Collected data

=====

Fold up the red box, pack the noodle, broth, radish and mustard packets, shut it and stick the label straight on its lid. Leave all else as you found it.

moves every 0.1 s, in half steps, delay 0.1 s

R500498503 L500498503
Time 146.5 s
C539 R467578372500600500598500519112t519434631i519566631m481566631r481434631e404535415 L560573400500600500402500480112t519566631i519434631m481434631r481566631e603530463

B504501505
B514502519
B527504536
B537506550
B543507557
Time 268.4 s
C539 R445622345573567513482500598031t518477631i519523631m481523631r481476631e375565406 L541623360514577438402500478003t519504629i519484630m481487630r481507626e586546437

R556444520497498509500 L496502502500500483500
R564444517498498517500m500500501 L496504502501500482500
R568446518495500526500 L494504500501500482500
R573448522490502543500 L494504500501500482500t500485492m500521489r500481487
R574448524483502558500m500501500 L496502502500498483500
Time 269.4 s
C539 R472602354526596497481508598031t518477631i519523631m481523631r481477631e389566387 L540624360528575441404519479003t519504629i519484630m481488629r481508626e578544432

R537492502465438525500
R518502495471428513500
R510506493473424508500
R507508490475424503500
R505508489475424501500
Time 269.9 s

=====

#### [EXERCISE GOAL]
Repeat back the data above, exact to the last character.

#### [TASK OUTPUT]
Fold up the red box, pack the noodle, broth, radish and mustard packets, shut it and stick the label straight on its lid. Leave all else as you found it.

moves every 0.1 s, in half steps, delay 0.1 s

R500498503 L500498503
Time 146.5 s
C539 R467578372500600500598500519112t519434631i519566631m481566631r481434631e404535415 L560573400500600500402500480112t519566631i519434631m481434631r481566631e603530463

B504501505
B514502519
B527504536
B537506550
B543507557
Time 268.4 s
C539 R445622345573567513482500598031t518477631i519523631m481523631r481476631e375565406 L541623360514577438402500478003t519504629i519484630m481487630r481507626e586546437

R556444520497498509500 L496502502500500483500
R564444517498498517500m500500501 L496504502501500482500
R568446518495500526500 L494504500501500482500
R573448522490502543500 L494504500501500482500t500485492m500521489r500481487
R574448524483502558500m500501500 L496502502500498483500
Time 269.4 s
C539 R472602354526596497481508598031t518477631i519523631m481523631r481477631e389566387 L540624360528575441404519479003t519504629i519484630m481488629r481508626e578544432

R537492502465438525500
R518502495471428513500
R510506493473424508500
R507508490475424503500
R505508489475424501500
Time 269.9 s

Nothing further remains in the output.